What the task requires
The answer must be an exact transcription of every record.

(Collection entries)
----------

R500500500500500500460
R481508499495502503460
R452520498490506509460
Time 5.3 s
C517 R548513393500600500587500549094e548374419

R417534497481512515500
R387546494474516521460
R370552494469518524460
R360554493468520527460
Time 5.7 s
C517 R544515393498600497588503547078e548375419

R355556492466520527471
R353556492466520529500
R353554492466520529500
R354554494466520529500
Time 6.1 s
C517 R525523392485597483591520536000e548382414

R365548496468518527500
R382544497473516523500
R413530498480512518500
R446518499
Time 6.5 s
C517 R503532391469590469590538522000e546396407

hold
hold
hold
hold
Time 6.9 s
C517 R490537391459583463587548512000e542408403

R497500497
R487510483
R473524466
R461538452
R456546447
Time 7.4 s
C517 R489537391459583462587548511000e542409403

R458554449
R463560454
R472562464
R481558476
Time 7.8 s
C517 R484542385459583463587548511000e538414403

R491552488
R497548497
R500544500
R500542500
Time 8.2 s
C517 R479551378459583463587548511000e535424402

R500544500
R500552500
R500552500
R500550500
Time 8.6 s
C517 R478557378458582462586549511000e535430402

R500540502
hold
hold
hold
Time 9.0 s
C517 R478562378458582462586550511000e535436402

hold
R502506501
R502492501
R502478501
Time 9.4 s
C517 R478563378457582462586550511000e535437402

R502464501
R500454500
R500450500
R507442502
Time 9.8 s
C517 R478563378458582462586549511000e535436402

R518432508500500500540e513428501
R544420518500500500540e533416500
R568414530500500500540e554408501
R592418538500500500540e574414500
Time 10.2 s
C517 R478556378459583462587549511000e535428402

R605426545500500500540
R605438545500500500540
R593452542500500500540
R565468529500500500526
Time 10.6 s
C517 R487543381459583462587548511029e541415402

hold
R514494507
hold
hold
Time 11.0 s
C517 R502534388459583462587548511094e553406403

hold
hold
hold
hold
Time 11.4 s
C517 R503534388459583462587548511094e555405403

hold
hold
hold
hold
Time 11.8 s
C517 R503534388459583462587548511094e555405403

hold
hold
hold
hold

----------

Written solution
R500500500500500500460
R481508499495502503460
R452520498490506509460
Time 5.3 s
C517 R548513393500600500587500549094e548374419

R417534497481512515500
R387546494474516521460
R370552494469518524460
R360554493468520527460
Time 5.7 s
C517 R544515393498600497588503547078e548375419

R355556492466520527471
R353556492466520529500
R353554492466520529500
R354554494466520529500
Time 6.1 s
C517 R525523392485597483591520536000e548382414

R365548496468518527500
R382544497473516523500
R413530498480512518500
R446518499
Time 6.5 s
C517 R503532391469590469590538522000e546396407

hold
hold
hold
hold
Time 6.9 s
C517 R490537391459583463587548512000e542408403

R497500497
R487510483
R473524466
R461538452
R456546447
Time 7.4 s
C517 R489537391459583462587548511000e542409403

R458554449
R463560454
R472562464
R481558476
Time 7.8 s
C517 R484542385459583463587548511000e538414403

R491552488
R497548497
R500544500
R500542500
Time 8.2 s
C517 R479551378459583463587548511000e535424402

R500544500
R500552500
R500552500
R500550500
Time 8.6 s
C517 R478557378458582462586549511000e535430402

R500540502
hold
hold
hold
Time 9.0 s
C517 R478562378458582462586550511000e535436402

hold
R502506501
R502492501
R502478501
Time 9.4 s
C517 R478563378457582462586550511000e535437402

R502464501
R500454500
R500450500
R507442502
Time 9.8 s
C517 R478563378458582462586549511000e535436402

R518432508500500500540e513428501
R544420518500500500540e533416500
R568414530500500500540e554408501
R592418538500500500540e574414500
Time 10.2 s
C517 R478556378459583462587549511000e535428402

R605426545500500500540
R605438545500500500540
R593452542500500500540
R565468529500500500526
Time 10.6 s
C517 R487543381459583462587548511029e541415402

hold
R514494507
hold
hold
Time 11.0 s
C517 R502534388459583462587548511094e553406403

hold
hold
hold
hold
Time 11.4 s
C517 R503534388459583462587548511094e555405403

hold
hold
hold
hold
Time 11.8 s
C517 R503534388459583462587548511094e555405403

hold
hold
hold
hold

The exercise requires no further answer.